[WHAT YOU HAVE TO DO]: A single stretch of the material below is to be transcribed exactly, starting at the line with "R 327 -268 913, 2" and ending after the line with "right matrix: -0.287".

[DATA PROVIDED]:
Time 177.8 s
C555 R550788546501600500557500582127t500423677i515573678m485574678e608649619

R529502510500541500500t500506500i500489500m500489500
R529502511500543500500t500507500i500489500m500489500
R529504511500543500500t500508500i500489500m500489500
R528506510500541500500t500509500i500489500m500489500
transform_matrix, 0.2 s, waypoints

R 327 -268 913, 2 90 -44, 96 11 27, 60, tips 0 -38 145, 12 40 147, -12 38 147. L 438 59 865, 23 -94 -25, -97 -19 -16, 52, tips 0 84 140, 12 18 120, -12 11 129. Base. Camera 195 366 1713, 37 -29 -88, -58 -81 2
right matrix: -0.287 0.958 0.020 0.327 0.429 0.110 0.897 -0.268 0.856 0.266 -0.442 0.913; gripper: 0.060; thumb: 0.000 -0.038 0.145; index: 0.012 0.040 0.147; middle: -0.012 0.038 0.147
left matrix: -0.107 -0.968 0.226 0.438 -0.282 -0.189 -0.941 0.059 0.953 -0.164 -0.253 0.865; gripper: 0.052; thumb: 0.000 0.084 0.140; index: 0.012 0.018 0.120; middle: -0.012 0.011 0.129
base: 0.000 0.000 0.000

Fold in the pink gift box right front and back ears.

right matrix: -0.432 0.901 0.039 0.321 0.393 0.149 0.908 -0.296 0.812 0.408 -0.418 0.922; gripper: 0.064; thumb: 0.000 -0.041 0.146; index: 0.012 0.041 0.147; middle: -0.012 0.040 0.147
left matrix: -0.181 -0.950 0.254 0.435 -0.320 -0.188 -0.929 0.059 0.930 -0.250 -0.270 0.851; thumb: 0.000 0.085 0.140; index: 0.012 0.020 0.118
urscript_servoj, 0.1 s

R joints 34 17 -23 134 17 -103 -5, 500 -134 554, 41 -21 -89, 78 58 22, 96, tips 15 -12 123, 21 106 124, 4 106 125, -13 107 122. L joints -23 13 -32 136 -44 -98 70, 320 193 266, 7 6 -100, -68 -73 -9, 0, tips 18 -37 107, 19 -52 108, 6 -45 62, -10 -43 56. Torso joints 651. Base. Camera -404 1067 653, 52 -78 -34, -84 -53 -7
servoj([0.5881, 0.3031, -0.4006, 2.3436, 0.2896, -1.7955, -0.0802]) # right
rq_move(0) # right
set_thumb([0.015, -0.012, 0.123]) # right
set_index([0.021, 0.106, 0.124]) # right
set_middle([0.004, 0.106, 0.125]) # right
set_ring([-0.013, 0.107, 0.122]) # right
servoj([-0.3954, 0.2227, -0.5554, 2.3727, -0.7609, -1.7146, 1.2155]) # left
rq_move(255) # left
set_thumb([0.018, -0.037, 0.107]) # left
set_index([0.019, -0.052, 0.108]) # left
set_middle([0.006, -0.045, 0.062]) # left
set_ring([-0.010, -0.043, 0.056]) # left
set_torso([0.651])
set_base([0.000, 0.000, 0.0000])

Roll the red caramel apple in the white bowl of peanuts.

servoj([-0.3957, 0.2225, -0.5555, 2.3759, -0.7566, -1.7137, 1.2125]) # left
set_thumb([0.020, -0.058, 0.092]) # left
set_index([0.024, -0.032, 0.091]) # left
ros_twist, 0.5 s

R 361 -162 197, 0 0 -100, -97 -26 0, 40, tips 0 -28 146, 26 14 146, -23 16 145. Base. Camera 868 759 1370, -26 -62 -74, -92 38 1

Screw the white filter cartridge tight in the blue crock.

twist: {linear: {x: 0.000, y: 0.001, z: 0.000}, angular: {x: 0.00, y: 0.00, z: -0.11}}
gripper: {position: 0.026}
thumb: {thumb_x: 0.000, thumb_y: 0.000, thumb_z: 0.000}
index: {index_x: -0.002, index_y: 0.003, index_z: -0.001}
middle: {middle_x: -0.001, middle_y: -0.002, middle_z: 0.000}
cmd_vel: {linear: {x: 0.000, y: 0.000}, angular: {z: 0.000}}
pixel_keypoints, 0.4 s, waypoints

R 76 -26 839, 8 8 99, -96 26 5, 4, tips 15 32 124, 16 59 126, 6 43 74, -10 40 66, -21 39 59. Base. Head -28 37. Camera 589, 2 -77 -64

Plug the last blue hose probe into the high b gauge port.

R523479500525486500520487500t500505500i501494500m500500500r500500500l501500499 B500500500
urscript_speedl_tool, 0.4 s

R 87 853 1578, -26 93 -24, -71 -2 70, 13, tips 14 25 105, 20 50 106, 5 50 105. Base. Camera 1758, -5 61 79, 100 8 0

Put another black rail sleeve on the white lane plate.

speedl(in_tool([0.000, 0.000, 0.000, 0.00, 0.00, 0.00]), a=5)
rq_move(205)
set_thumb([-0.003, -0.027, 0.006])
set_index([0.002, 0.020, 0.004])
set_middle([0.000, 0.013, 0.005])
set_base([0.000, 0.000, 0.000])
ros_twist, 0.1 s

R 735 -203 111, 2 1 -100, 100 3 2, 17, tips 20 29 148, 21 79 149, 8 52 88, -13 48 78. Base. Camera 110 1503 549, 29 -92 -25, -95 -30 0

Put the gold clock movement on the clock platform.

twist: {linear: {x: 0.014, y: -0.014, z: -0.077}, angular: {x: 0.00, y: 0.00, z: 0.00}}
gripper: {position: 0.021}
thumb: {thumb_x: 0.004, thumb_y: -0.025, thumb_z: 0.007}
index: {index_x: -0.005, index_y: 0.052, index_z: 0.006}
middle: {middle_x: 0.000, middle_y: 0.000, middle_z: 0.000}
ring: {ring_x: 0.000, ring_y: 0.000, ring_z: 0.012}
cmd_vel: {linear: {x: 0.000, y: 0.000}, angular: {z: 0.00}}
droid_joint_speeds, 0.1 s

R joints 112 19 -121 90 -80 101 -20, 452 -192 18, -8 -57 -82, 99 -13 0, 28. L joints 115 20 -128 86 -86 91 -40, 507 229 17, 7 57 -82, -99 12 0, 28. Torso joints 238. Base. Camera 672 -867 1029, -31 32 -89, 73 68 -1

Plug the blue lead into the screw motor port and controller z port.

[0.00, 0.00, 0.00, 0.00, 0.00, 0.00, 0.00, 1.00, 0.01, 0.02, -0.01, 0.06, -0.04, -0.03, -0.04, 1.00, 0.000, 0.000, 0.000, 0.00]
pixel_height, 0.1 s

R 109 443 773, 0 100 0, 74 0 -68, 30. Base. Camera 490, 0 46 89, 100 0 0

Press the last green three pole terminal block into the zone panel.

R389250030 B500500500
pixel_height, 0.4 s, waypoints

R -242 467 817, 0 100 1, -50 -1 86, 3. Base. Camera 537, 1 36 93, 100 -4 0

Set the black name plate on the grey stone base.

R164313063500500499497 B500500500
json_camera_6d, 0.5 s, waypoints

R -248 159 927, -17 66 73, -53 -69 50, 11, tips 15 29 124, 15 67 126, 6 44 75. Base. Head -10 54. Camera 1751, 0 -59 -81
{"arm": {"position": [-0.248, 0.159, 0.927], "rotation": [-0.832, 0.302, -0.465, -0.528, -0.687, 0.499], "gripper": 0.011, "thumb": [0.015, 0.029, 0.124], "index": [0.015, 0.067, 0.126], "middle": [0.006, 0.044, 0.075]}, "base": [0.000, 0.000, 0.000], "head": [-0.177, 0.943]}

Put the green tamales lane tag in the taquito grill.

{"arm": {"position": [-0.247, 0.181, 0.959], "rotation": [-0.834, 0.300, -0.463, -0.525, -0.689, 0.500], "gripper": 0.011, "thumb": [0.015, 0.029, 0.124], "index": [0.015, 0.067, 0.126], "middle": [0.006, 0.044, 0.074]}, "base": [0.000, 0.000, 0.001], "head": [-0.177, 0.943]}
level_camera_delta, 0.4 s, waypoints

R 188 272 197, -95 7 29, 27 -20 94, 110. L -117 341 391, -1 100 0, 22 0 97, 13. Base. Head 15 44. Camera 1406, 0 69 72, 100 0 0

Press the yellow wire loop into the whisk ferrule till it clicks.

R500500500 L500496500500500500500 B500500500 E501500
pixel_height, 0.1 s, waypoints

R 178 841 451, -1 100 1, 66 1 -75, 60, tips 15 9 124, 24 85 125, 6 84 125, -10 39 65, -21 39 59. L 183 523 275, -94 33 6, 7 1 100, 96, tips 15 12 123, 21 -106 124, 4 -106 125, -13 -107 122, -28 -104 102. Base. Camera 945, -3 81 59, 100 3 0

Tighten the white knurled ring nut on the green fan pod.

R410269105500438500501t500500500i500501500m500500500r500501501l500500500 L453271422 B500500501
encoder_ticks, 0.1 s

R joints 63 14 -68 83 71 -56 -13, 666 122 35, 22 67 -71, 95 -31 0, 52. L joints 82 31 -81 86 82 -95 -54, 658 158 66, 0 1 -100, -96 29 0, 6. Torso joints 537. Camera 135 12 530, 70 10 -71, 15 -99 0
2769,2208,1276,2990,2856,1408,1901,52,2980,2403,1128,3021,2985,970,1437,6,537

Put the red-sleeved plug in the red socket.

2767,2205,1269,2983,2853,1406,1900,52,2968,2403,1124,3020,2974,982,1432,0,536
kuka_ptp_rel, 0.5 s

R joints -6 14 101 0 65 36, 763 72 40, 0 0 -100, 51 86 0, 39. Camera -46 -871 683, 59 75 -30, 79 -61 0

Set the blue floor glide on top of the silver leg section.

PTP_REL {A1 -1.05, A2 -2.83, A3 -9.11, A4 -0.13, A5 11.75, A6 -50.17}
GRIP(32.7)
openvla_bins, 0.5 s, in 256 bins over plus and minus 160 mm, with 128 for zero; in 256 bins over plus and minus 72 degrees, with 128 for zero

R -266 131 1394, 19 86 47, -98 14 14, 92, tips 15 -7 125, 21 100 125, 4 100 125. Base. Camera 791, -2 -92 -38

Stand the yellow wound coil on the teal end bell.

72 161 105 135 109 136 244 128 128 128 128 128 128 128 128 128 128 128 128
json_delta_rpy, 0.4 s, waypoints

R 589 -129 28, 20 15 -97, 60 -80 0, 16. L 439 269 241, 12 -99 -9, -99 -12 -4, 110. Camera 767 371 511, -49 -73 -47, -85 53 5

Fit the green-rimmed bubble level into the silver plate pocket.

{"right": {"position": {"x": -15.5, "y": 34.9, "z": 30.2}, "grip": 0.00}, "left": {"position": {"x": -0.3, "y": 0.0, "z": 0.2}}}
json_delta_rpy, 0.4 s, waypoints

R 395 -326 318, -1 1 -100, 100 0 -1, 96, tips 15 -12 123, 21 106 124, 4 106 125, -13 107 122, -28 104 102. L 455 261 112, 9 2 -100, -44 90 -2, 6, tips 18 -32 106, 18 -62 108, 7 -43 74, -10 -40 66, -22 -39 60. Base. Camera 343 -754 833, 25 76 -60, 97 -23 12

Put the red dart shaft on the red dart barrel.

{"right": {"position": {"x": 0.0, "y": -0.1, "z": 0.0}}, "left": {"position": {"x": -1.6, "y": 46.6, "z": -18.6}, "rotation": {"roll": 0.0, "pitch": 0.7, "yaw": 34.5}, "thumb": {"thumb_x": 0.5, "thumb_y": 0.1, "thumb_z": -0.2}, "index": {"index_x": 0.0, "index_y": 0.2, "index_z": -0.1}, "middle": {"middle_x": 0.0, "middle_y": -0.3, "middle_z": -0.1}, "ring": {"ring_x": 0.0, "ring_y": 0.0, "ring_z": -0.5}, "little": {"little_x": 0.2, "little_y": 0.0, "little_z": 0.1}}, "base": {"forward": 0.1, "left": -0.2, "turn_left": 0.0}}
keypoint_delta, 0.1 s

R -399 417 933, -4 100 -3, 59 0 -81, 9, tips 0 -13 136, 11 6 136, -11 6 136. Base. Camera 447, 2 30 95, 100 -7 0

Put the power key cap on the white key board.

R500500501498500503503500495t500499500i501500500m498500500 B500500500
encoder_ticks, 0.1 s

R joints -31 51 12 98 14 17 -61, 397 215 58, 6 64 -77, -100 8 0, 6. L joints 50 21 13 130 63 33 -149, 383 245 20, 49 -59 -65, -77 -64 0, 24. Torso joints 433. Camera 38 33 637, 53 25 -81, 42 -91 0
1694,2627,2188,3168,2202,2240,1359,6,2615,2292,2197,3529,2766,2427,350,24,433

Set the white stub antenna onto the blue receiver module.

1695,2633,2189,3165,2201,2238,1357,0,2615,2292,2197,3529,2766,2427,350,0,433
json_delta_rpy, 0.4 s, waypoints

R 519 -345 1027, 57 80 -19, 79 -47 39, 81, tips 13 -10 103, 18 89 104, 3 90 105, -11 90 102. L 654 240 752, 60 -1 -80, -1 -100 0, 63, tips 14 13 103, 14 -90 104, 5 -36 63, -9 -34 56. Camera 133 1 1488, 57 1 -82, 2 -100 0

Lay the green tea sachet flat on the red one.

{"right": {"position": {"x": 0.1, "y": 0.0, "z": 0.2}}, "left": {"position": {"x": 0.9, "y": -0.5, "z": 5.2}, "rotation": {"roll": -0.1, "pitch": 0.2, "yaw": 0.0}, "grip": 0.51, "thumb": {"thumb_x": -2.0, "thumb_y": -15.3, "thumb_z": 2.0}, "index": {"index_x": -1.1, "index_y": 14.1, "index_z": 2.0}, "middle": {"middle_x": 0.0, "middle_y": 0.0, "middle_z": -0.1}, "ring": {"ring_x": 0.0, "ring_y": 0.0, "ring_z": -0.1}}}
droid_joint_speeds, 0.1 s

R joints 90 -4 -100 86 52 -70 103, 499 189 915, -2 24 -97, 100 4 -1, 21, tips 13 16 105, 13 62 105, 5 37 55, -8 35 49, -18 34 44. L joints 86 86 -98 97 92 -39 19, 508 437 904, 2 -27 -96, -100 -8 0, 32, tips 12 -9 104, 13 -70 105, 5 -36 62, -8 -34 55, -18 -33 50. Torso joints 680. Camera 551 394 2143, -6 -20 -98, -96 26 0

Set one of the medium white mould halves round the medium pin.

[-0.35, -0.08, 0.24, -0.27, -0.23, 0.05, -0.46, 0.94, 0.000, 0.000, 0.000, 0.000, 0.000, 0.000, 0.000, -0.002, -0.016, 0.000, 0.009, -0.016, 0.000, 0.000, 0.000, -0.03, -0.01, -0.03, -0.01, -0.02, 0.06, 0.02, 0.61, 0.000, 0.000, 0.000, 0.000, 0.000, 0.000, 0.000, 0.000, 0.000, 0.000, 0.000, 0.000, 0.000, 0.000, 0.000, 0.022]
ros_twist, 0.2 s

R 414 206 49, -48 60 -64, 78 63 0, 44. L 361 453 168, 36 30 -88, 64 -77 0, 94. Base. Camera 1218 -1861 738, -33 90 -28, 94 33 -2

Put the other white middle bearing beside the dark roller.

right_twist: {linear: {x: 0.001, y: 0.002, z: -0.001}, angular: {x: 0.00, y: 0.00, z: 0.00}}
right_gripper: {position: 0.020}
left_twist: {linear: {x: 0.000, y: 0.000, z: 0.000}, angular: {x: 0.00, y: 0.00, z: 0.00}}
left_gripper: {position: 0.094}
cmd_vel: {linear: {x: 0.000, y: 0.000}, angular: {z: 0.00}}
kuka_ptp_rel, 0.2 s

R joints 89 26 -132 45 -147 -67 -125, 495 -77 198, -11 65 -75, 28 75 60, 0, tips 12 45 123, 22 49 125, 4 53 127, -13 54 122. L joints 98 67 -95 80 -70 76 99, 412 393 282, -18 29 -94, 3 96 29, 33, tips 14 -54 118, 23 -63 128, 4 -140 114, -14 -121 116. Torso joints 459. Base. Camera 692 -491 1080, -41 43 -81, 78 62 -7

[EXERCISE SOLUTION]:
R 327 -268 913, 2 90 -44, 96 11 27, 60, tips 0 -38 145, 12 40 147, -12 38 147. L 438 59 865, 23 -94 -25, -97 -19 -16, 52, tips 0 84 140, 12 18 120, -12 11 129. Base. Camera 195 366 1713, 37 -29 -88, -58 -81 2
right matrix: -0.287 0.958 0.020 0.327 0.429 0.110 0.897 -0.268 0.856 0.266 -0.442 0.913; gripper: 0.060; thumb: 0.000 -0.038 0.145; index: 0.012 0.040 0.147; middle: -0.012 0.038 0.147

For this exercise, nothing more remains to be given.